Unlock the Meaning in Your Dreams: Program Helps People Connect to God

John RoweRev. Dr. John Rowe will lead an introductory workshop called “Dreamwork: God’s Forgotten Language” 7-9 p.m. Jan. 24 at the Davidson UMC Chapel, 233 S. Main St., Davidson. The workshop is free and open to everyone, and participants who want to learn more about Dreamwork can enroll in an eight-week study course and join a new Dreamwork small group that will being after the course. To register for the workshop or for information, call the Davidson UMC Counseling Center at 704-892-6135 or email to John Rowe at jrowe@davidsonumc.org. Child care is available if requested by Jan. 20. The idea that God speaks to people through dreams hearkens back to stories in the Bible’s Old Testament that were recorded thousands of years ago.

* * * * * * * * * * *

In the past decade, the practice of connecting with God through dreams has seen a renaissance, as more people have become interested in analyzing their dreams as a spiritual discipline.

“In the early church, dreams were considered to be one of the best ways that God was trying to tell you about your life,” said John Rowe, director of Davidson United Methodist Church’s counseling center.

For a year, Rowe has led a group of about nine people who meet twice a month to help each other find meaning in their dreams. He said that, within churches in the Southeast, he has seen a growing interest in dreams.

Connecting dreams and spirituality went out of vogue around the fifth century, when dreams became suspect as church leaders began preferring people to learn about God through the teaching of orthodox dogma and belief, Rowe said.

The practice revived in the early 1900s with Swiss psychotherapist Carl Jung’s theories of “individuation,” or the idea that people are born with an “authentic self” that people repress in favor of a “public face” they believe will be more acceptable to others.

Accessing dreams connects people with the authentic self in the subconscious, Rowe said, allowing them to understand essential aspects of themselves.

“People who are spiritual assume the authentic self can only come from God, and to know God is to know your authentic self deeply and (to know) the direction God is leading you in your life,” Rowe said.

Rowe’s small group was founded out of a workshop and a subsequent in-depth class that provided participants with tools to help each other interpret their dreams.

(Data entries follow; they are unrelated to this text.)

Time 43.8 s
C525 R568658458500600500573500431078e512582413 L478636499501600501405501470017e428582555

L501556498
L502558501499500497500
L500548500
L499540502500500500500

Each small group meeting begins with prayer or meditation. The facilitator will sometimes give a short talk or lecture, and then group members share details of recent dreams.

“We use techniques we’ve studied, and we begin working with the dream and give the dream back to the person at the end of our work to see what sort of insights they have from the Dreamwork,” Rowe said.

The group often works on three or four dreams each session. Usually, Rowe said, people find their dreams bewildering and can’t make sense of them.

“I’ve rarely heard of a dream that didn’t sound crazy,” Rowe said. “But as the group begins to work with the tools they’ve been taught to use, it’s incredible that something that can be so crazy-sounding can unfold in a deep and meaningful way for people.”

He encourages people to keep a journal, pen and flashlight by their bed to write down dreams, which often quickly are forgotten. The more people get in the practice of writing down dreams, often the better they remember them, he said.

Rowe said the Dreamwork group is devoted to meeting together, and friendships have formed as people have talked about their dreams and their lives.

“It really is a mixture of fun and is deeply meaningful,” Rowe said. “You can’t talk about a dream usually without a lot of laughter.”